The landing of InSight was not the only success of NASA on Monday. The agency used this mission to test new technologies.

Two identical spacecraft, christened Mars Cube One, or MarCO, were launched with InSight in May. MarCO A and B then separated from InSight's cruise stage and remained behind.

Hundreds of miniature satellites called CubeSats have orbited the Earth in recent years, but this is the first time that CubeSats has been sent on an interplanetary voyage.
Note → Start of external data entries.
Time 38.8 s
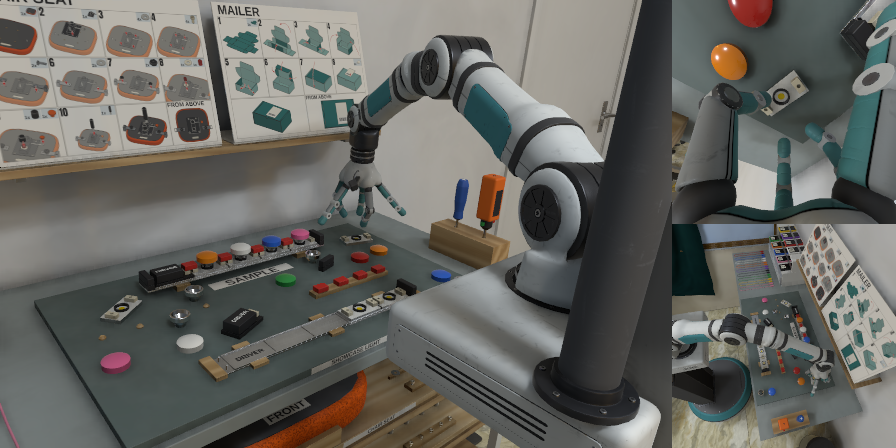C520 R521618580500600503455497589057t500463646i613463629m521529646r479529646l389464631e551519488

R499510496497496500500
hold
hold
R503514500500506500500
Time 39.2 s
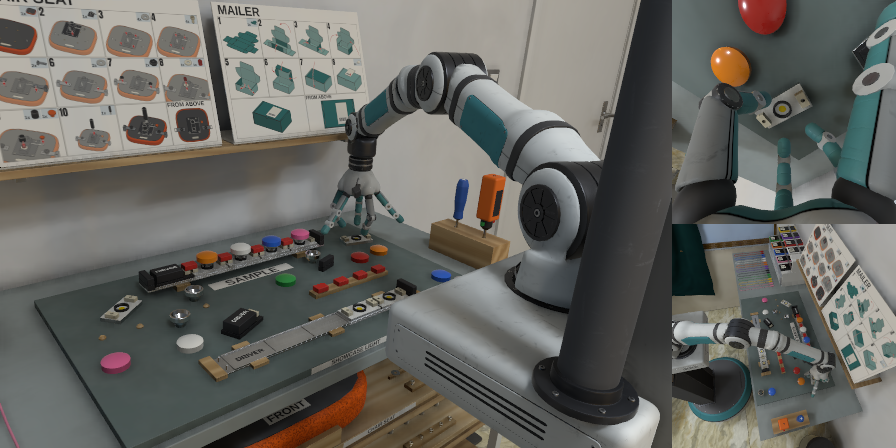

The MarCO spacecraft perfectly relayed InSight's telemetry on Earth, allowing an immediate celebration. "It was a fantastic day for small and large spaceships," said Andrew Klesh, CubeSats Chief Engineer.

He showed a photo of Mars taken by one of the MarCO satellites shortly after landing in InSight while it was moving away from Mars.

"This image is really our goodbye to InSight, our wish for good luck and a goodbye to Mars itself as we continue," he said.

InSight joins a busy cast of Martian robot explorers.

In orbit, NASA also owns Mars, Mars Odyssey and Maven reconnaissance orbiter. The European Space Agency has Mars Express and the ExoMars Tracer Gas Orbiter. The Indian Space Research Organization's mission is Mars Orbiter, also known as Mangalyaan.

On the surface, NASA is currently offering the Curiosity and Opportunity rovers, though Solar-powered Opportunity has been quiet since the summer, when a global dust storm prevented it from generating enough energy to run.